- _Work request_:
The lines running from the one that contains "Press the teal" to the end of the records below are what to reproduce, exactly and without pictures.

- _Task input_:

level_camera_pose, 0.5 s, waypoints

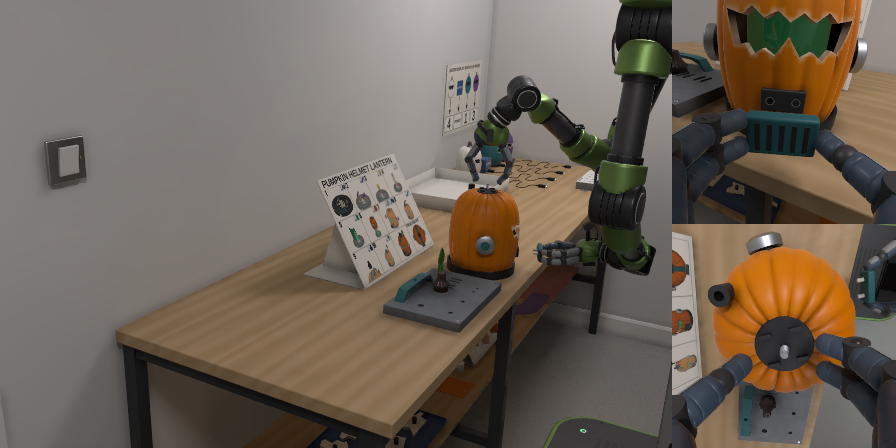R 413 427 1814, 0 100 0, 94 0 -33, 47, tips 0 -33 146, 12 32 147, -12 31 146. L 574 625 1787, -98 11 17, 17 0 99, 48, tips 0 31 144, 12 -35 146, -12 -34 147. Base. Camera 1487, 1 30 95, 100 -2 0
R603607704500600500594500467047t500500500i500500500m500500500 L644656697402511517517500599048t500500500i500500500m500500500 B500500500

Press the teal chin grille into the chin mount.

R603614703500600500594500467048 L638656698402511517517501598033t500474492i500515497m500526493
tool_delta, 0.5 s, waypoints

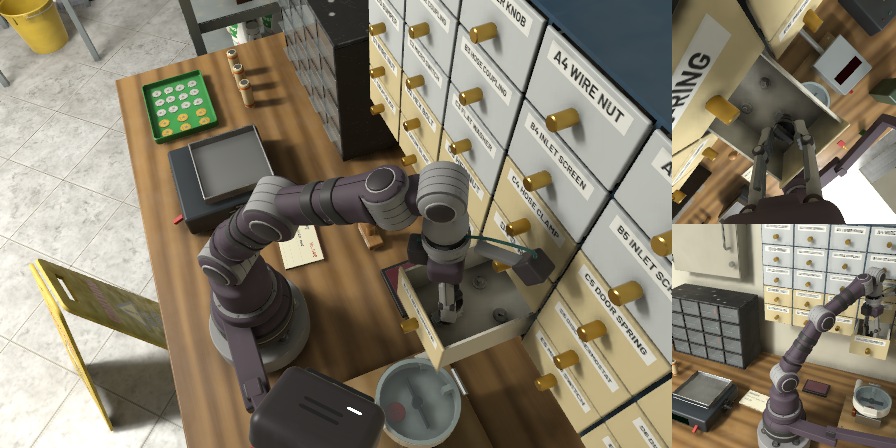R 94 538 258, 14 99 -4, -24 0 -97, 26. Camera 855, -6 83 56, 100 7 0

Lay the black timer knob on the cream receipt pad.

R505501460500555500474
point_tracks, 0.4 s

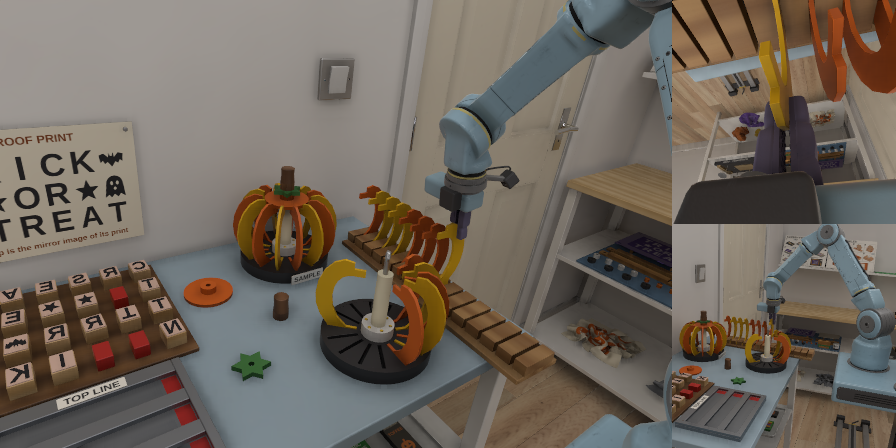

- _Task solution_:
Press the teal chin grille into the chin mount.

R603614703500600500594500467048 L638656698402511517517501598033t500474492i500515497m500526493
tool_delta, 0.5 s, waypoints

R 94 538 258, 14 99 -4, -24 0 -97, 26. Camera 855, -6 83 56, 100 7 0

Lay the black timer knob on the cream receipt pad.

R505501460500555500474
point_tracks, 0.4 s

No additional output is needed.